Coming off even worse is Barack Obama, who's seen visiting Flint in a disastrous (but apparently barely covered by the news media) PR trip. Before Flint's desperate families, then-President Obama makes an excruciating attempt at a joke, playfully sipping - but not really drinking - from a glass of the poisoned water. The populace was, quite rightly, appalled at his unfathomable callousness.

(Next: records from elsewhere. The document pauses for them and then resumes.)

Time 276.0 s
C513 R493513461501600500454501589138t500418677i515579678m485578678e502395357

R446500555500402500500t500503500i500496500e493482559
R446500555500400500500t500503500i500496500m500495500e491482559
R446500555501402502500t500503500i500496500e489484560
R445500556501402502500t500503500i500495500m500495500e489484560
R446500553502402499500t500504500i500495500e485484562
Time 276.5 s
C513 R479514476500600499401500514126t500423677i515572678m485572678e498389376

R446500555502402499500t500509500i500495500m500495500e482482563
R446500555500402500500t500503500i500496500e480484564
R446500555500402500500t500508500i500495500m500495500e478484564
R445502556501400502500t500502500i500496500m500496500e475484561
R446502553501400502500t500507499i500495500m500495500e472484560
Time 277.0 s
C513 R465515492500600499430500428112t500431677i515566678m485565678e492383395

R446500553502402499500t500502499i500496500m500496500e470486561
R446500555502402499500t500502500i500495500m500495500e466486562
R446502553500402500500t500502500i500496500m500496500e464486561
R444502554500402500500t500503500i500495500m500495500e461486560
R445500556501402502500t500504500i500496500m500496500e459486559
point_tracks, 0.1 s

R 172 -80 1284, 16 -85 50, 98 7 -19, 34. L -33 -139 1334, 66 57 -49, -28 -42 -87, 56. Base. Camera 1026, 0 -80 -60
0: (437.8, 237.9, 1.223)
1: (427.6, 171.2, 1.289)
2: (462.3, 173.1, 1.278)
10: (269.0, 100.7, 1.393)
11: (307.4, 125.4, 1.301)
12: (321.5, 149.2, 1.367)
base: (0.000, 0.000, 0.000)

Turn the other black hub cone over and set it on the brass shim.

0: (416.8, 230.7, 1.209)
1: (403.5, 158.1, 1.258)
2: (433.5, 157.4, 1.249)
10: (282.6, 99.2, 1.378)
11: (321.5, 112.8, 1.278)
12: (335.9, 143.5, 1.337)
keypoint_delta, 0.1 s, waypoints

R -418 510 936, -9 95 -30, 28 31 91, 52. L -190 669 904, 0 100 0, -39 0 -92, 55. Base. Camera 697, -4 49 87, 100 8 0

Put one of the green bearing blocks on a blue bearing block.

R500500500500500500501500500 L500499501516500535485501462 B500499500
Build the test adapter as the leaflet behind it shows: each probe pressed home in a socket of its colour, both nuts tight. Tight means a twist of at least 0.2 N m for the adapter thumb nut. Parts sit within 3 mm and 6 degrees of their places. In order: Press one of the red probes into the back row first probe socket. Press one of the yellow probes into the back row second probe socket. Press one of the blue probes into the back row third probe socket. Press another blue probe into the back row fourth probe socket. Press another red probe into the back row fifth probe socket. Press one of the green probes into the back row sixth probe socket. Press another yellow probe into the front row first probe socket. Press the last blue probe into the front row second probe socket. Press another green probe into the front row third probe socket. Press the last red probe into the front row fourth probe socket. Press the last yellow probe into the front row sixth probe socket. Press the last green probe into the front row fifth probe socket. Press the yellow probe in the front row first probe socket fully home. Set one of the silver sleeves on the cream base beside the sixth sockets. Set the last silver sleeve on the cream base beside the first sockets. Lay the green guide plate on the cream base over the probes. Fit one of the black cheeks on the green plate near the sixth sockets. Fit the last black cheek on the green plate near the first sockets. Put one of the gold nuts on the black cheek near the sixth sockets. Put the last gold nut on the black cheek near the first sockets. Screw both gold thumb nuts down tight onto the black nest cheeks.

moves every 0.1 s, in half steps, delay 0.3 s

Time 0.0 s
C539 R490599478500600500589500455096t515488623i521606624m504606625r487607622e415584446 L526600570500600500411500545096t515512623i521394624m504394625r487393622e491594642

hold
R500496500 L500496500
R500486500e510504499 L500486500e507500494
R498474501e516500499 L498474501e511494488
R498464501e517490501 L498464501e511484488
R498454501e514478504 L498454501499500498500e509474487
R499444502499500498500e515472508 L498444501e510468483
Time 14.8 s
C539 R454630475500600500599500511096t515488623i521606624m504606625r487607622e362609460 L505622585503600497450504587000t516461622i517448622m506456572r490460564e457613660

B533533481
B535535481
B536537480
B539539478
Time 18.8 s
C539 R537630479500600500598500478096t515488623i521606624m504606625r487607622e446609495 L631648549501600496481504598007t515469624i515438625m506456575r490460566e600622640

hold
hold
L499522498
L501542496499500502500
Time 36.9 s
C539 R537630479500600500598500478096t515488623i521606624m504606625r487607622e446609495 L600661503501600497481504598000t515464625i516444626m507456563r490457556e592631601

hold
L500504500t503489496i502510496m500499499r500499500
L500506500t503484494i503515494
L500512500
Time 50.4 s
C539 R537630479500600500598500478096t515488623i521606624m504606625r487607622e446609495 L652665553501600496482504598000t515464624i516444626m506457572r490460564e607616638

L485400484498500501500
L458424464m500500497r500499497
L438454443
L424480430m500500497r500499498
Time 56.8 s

Moore tries to offset the growing sense of utter helplessness his audience feels with older-style signature Michael Moore moments of humor: spraying the front lawn of Snyder's Governor's Mansion with Flint water, for instance, and later, somewhat half-heartedly, trying to make a "citizen's arrest" of Snyder at the state capitol. More interestingly, he offers can-do profiles of younger generation progressive candidates, including the articulate and intelligent Alexandria Ocasio-Cortez, who comes off as positively luminous here. Moore's almost invariable pep rally-like call to action near the end comes off as ineffectual if not outright naïve. Given even the DNC's tone-deafness, inexorably beholden as they are to their corporate masters, and the corporate fascism in nearly full control of virtually everything else, is the change so desperately required even possible anymore?

Video & Audio

Universal's release of Fahrenheit 11/9 offers a fine transfer of the film, available also in digital copy form, at 1.78:1 widescreen with DTS-HD 5.1 Master Audio, all up to contemporary standards. Optional English, French, and Spanish subtitles are provided.

Extra Features

The release, alas, is bare bones with no extra features

Parting Thoughts

Michael Moore may be preaching to the choir, as I doubt many all-in Trump supporters will be seeking this out, but in self-criticizing the Old Guard Democratic Party base, Moore's latest may have the most lasting practical influence. Highly Recommended.






Stuart Galbraith IV is the Kyoto-based film historian largely absent from reviewing these days while he restores a 200-year-old Japanese farmhouse.